Let $\mu_0 (dx)$ be the standard one-dimensional Cauchy distribution, i.e.
\begin{align} \mu_0 (dx) = \frac{1}{\pi} \frac{1}{1+x^2} dx. \end{align}
Suppose I fix $h \in [0, 1]$, and form a Markov chain $\{X_n\}_{n \geqslant 0}$ as follows:
- At step $n$, I sample $Y_n \sim \mu_0$.
- I then set $X_{n+1} = (1 - h) X_n + h Y_n$
It is not so hard to show that this chain admits $\mu_0$ as a stationary measure, as this essentially comes from the fact that Cauchy distribution is a stable distribution.

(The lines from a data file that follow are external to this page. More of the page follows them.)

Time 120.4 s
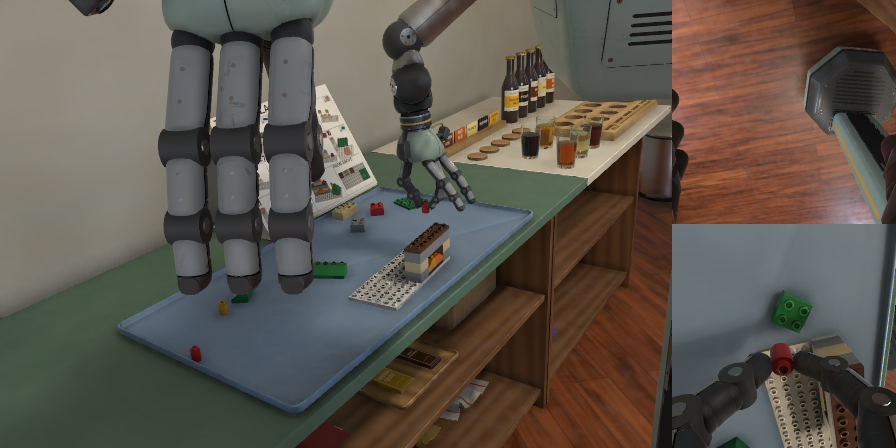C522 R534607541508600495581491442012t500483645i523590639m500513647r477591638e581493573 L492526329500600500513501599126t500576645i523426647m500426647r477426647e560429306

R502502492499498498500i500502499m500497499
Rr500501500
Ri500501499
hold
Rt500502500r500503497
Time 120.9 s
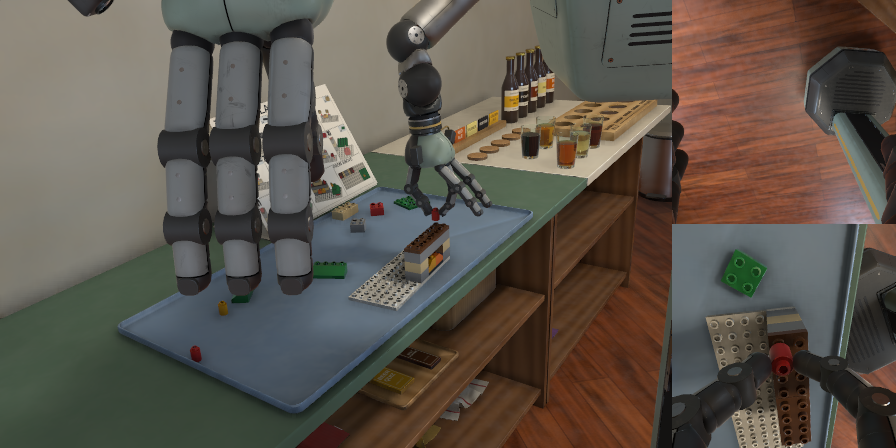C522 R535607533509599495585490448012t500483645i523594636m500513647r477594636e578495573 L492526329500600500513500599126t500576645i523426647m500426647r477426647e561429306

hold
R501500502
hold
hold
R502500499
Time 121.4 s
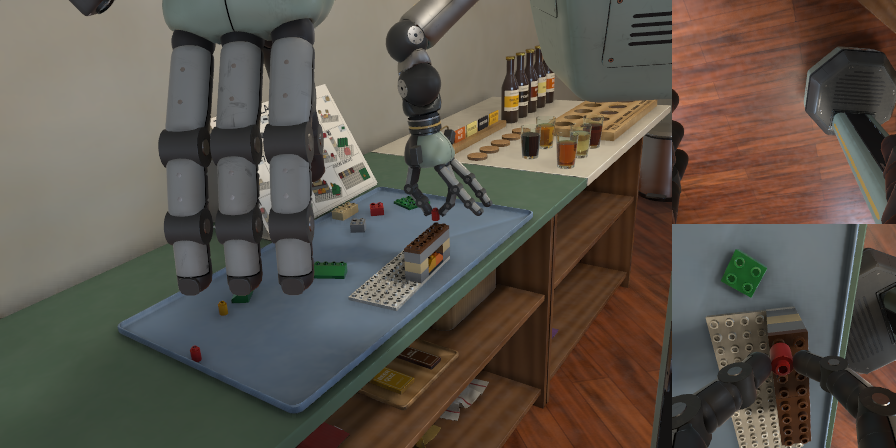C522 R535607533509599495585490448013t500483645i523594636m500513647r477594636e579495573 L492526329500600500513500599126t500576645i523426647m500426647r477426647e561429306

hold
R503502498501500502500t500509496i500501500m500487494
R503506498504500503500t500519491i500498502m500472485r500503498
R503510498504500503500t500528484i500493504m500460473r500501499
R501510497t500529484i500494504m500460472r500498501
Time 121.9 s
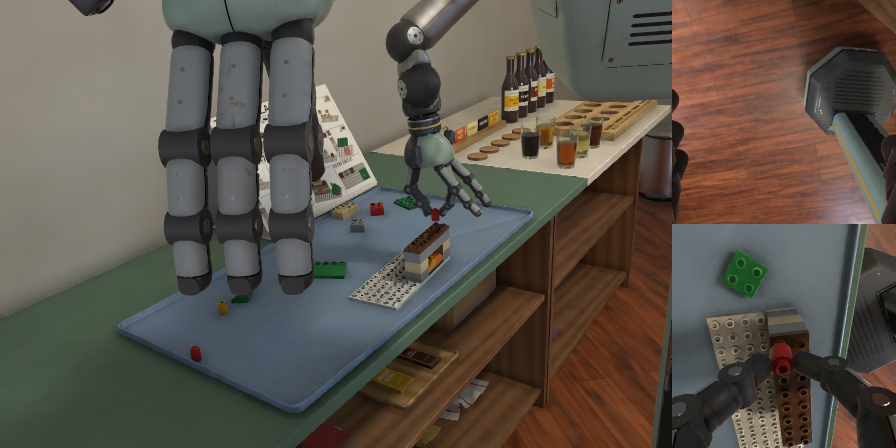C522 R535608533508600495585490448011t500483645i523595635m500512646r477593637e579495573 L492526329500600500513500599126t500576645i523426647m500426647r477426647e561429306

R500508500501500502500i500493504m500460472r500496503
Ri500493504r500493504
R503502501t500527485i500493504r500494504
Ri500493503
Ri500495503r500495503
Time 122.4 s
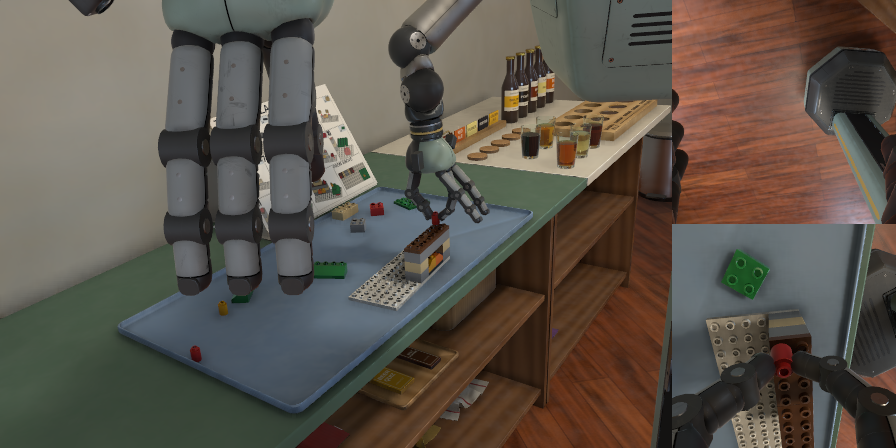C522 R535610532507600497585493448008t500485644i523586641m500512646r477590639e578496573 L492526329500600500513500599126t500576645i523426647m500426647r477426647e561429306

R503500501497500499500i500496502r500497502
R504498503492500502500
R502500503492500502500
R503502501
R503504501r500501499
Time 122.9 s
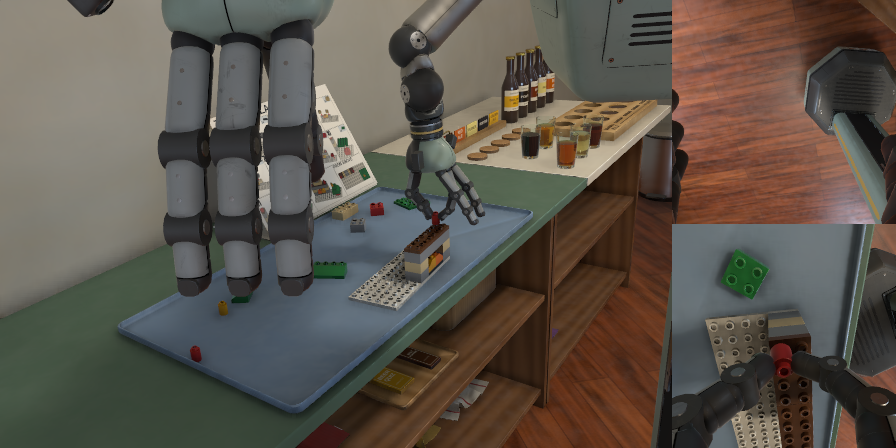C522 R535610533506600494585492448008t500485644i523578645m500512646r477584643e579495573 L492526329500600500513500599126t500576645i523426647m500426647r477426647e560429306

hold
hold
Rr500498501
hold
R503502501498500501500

What I'm interested in is the reversal of this Markov chain. More precisely, if the chain I describe above uses the Markov kernel $q (x \to dy)$, I want to understand the Markov kernel $r$ such that
\begin{align} \mu_0 (dx) q (x \to dy) = \mu_0 (dy) r (y \to dx). \end{align}
Fortunately, all of the quantities involved have densities with respect to Lebesgue measure, and as such, I can write down what $r (y \to dx)$ is:
\begin{align} r (y \to dx) = \frac{1 + y^2}{\pi} \frac{1}{1 + x^2} \frac{h}{ h^2 + (y - (1 - h) x)^2} dx. \end{align}
My question is then: is there a simple, elegant way to draw exact samples from $r$?
I would highlight that this is not a purely algorithmic question; I'd really like to understand what this reversal kernel $r$ is doing. A nice byproduct of that would then be that I could simulate from it easily.
For completeness, some of the `purely algorithmic' solutions I had considered were the following.
- I could try rejection sampling, and in principle this would work, but it wouldn't really give me insight into the nature of the Markov chain.
- I could try something like the inverse CDF method, but it seems to me that the CDF of $r$ is not particularly nice to work with. As such, I'd have to use e.g. Newton iterations to use this method, and I'd prefer to not have to do this.